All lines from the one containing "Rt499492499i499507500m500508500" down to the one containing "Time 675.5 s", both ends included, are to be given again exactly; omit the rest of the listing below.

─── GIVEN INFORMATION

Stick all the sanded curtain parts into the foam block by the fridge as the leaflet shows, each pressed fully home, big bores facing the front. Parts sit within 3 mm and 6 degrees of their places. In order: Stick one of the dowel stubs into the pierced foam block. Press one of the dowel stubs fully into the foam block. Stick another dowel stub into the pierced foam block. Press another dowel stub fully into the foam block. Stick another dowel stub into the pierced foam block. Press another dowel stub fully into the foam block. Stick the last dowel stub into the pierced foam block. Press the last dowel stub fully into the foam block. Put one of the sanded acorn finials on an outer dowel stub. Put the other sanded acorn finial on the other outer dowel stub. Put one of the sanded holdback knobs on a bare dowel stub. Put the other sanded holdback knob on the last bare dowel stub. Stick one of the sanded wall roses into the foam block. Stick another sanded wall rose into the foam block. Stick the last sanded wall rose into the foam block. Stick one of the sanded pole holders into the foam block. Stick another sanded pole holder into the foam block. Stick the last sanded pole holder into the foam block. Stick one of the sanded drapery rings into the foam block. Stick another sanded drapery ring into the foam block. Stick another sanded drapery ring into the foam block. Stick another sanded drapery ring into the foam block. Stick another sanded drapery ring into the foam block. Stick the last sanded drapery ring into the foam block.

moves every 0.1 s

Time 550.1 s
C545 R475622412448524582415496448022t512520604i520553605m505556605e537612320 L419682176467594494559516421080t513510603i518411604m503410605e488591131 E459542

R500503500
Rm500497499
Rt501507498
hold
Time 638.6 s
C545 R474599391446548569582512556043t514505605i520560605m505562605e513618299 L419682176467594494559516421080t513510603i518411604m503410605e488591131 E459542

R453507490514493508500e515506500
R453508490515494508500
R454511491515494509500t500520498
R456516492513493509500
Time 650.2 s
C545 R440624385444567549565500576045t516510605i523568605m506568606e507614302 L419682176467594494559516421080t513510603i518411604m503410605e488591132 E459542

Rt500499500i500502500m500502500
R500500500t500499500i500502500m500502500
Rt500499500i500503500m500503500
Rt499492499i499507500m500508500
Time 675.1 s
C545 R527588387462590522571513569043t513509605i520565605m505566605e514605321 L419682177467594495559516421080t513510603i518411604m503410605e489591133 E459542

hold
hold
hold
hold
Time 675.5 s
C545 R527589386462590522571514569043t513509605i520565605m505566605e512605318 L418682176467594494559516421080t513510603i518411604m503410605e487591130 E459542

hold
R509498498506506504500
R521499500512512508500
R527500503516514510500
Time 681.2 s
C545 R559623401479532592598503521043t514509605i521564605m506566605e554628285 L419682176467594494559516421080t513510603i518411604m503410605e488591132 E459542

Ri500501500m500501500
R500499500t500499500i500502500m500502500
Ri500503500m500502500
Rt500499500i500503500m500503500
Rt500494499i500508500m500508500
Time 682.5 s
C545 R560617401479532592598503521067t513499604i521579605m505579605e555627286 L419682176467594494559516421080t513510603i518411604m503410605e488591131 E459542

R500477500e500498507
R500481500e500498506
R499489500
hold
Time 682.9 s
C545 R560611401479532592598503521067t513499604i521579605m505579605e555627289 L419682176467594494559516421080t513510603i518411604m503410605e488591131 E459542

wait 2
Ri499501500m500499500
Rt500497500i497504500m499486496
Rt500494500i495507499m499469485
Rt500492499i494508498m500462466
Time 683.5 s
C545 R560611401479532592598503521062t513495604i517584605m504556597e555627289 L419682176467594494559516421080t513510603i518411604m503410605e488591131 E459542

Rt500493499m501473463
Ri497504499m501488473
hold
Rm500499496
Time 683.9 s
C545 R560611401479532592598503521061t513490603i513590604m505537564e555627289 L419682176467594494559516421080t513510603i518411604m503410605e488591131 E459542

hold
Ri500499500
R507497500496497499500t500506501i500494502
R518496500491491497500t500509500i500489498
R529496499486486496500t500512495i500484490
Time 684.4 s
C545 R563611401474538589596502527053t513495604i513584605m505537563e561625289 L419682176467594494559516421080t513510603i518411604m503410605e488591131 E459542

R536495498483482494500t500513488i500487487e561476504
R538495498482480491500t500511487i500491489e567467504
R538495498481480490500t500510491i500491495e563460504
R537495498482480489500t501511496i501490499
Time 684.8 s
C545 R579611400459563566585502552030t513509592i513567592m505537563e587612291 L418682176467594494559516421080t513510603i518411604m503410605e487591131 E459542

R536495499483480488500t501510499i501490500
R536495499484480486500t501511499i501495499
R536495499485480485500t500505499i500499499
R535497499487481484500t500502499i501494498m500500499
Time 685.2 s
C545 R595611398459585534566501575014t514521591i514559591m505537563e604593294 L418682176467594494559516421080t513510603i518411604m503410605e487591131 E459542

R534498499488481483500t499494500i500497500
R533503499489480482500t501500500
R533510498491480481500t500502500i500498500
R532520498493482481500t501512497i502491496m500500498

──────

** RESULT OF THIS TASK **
Rt499492499i499507500m500508500
Time 675.1 s
C545 R527588387462590522571513569043t513509605i520565605m505566605e514605321 L419682177467594495559516421080t513510603i518411604m503410605e489591133 E459542

hold
hold
hold
hold
Time 675.5 s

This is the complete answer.